‘Up Against It’ examines life in the asteroid belt

against it, a science fiction novel by environmental engineer Laura J. Mixon, investigates life aboard the asteroid 25 Phocaea. The book takes a more realistic approach to space adventure, avoiding familiar tropes like FTL drives and instant communications.

“When I read science fiction, I can really dig into things that have a lot of scientific backing,” Mixon says in episode 517 of the Geek’s Guide to the Galaxy podcasting. “When I write, I really try to immerse myself in that challenge of ‘How can I make this believable but still really amaze the reader?'”

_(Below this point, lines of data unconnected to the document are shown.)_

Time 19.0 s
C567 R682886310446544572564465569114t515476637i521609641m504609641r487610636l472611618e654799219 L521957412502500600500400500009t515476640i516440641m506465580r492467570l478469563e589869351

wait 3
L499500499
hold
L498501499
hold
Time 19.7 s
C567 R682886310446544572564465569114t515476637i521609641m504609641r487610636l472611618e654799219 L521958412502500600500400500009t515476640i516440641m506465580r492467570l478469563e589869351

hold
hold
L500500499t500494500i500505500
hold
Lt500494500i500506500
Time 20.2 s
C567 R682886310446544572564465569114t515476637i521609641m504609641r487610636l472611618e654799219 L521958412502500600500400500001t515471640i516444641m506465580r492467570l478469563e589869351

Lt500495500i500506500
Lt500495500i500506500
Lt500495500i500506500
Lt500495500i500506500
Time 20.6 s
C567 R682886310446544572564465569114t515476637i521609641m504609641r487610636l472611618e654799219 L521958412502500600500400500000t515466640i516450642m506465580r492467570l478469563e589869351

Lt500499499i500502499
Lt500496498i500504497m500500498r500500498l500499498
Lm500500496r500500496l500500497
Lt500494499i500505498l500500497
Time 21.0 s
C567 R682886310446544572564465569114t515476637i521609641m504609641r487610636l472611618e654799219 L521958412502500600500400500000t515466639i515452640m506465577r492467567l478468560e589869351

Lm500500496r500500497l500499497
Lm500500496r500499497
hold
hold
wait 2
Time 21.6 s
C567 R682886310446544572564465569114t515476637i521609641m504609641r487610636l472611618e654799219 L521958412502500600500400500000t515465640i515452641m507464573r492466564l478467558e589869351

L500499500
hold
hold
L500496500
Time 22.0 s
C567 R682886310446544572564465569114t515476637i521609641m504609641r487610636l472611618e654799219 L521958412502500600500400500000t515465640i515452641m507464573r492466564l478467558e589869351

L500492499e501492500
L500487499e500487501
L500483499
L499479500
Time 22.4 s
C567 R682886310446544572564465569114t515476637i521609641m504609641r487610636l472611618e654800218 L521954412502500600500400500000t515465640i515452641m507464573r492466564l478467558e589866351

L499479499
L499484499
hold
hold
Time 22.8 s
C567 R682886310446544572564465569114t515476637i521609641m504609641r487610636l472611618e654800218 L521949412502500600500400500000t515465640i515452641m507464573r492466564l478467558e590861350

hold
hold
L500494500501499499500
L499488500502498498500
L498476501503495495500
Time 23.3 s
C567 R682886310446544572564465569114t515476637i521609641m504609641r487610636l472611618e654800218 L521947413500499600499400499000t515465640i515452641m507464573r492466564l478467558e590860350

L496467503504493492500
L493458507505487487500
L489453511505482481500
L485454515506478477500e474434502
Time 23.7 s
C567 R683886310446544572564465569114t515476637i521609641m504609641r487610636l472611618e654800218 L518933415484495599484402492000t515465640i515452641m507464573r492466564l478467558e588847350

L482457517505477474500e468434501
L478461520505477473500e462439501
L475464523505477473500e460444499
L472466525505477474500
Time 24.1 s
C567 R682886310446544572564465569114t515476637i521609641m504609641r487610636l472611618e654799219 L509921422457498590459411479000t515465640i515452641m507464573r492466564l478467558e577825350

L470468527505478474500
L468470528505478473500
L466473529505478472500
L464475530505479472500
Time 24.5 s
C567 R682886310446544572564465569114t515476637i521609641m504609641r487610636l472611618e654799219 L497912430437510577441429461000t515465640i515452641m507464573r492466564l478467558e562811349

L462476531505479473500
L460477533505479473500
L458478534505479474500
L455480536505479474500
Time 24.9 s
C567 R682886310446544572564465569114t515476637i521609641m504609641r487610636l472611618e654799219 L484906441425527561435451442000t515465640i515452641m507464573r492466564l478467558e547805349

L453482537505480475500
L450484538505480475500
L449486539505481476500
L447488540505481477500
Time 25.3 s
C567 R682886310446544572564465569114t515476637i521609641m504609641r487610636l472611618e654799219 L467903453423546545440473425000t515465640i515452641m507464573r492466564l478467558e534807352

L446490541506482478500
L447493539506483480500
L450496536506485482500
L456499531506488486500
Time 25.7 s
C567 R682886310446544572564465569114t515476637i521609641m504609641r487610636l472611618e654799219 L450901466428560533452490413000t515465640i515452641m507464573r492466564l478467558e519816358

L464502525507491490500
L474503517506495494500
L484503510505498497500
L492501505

against it paints a vivid picture of a space colony full of asteroid miners, gene hackers and Martians. An interesting detail is ‘the Circuit’, a rite of passage in which characters take a 13-year journey around the asteroid belt. “Especially because people are living longer [in the future], they feel they can afford to do that,” Mixon says. “It’s a bit like the people who climb Everest, only I think you feel a bit more like you’re not really a ‘stroider’ unless you can say you’ve done this.”

One of the main characters of the book is Jane Navio, resource management commissioner at 25 Phocaea. For inspiration, Mixon drew on her own experience as a corporate officer at a scandal-ridden investment bank. “I think Jane regrets her past, and dealing with all the political machinations and how you get things done when people have very different agendas than yours, which have had a huge impact on against it,” she says.

She hopes the book will encourage human settlement elsewhere in the solar system. “I really think storytellers are a really important part of creating the future we want to see,” she says. “You have to imagine it before you can do it, so I wanted to write stories about that.”

Listen to the full interview with Laura J. Mixon on episode 517 of Geek’s Guide to the Galaxy (above). And check out some highlights from the discussion below.

Laura J. Mixon on her first novel Astropilots

Melinda Snodgrass was friends with Ellen Datlow, who was the recruiting editor for this new YA series they were launching. They were looking for proposals and suddenly I had a flash of what I knew I wanted to write. I sat down and wrote the first three chapters and an outline in just a very short time — while still sick with the flu, over Thanksgiving weekend — and then felt it. And then, within a week and a half or two, Ellen contacted me and told me she wanted to buy it. I was stunned. I never thought it would be this easy.

Laura J. Mixon on her novel Proxies:

I learned how to write that while I was at it. It is a story with multiple points of view. The first character you meet has amnesia and it turns out that person is actually one of three personalities that occupy the same body. That person is a young man who has been trained to essentially split his consciousness – essentially he did [dissociative identity disorder]- but it was set up in such a way that he could check several proxy holders at the same time. One of them is a woman, and she is one of the main characters of the book. That’s a challenge to write – and probably read – but I love that book a lot.

Laura J. Mixon on asteroids:

The first scene I wrote [in Up Against It] was actually from Jane’s perspective, when she’s swinging on the vines. They have these chains, which is one way they can travel between different asteroids. There are three that are strung in the same orbit, and they use ion correctional jets to keep them aligned, but the rest, there are what I call “tree orbits,” these stiff cables that run out of the cables between those three asteroids – because asteroids are really far apart. Whenever you see in the movies where all these asteroids are clustered together, that’s not what it really looks like.

Laura J. Mixon on research:

One of my clients was a mining company, BHP Billiton, and David Porterfield was my primary contact. So a lot of the mining details, he was really happy for me to interview him and get information about the kind of challenges miners face and speculate, “What would it be like in a microgravity environment?” I told him I wanted Geoff and his friends to have something plausible but funky and weird to fend off the bad guys when cornered in Geoff’s little claim, and he told me about potato guns. He said, “I actually have one and we can go out and fire it.” It was very nice.